Jello Biafra

Spoken Word Album #6 (Alternative Tentacles)

Self-styled punk provocateur Jello Biafra has tried to turn a singing career that started with one of the better named punk bands (he fronted the Dead Kennedys) into an attempt at becoming an of-the-moment monologuist. Spoken Word Album #6 is a long (three full discs) rant that finds Biafra addressing a host of hip political issues (global warming, the WTO, the media, the Republican and Democratic parties, genetically designed foods, etc.) in a dull and condescending lecturer's tone that battles its incessant predictability only with the agonizing nasal whine of Biafra's voice. The material, culled from a series of "shows" that took place over the course of last year, is foolishly dubbed "field recordings from the year of screaming dangerously" (as though Alan Lomax needs to be bastardized in such a context). It's clever packaging, but the product hardly approaches the dangerous in any sense.

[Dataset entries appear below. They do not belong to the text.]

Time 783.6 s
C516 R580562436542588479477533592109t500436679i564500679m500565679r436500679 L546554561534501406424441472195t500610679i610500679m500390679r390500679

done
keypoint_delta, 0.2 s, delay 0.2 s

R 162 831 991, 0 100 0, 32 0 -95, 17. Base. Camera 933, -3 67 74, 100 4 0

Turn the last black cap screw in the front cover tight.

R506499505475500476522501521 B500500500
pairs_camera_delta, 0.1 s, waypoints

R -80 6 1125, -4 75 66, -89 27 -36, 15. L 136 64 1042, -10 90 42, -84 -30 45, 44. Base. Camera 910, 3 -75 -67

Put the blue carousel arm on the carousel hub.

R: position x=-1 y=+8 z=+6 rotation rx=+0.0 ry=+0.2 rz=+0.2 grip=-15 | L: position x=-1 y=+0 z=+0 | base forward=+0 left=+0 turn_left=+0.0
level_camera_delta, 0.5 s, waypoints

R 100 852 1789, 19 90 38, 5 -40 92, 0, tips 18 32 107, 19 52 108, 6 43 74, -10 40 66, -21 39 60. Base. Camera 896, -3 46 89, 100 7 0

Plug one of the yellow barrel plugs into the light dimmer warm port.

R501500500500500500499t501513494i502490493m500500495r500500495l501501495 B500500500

In fact, it sounds quite the opposite. Biafra rails on about so much civic nonsense that he sounds like your average "spin" guy for any other political cause -- only they don't call them "field recordings"; they call them "talking points" nowadays. In fact, it's close to insulting that Biafra could put out such uninteresting material and pawn it off as something meaningful, when ultimately it becomes its own dull, overblown political commercial. You'd expect more from a former punk prima donna. When all is said and done, Biafra succeeds in making the best argument against his own political viability when, early in disc one, he callously and with an audible smirk states: "How desperate is it when people are willing to elect a professional wrestler as governor?" Which may lead the listener to the obvious answer: almost as desperate as when they'll listen to a marginally noted punk-rock singer spout off his unoriginal political views.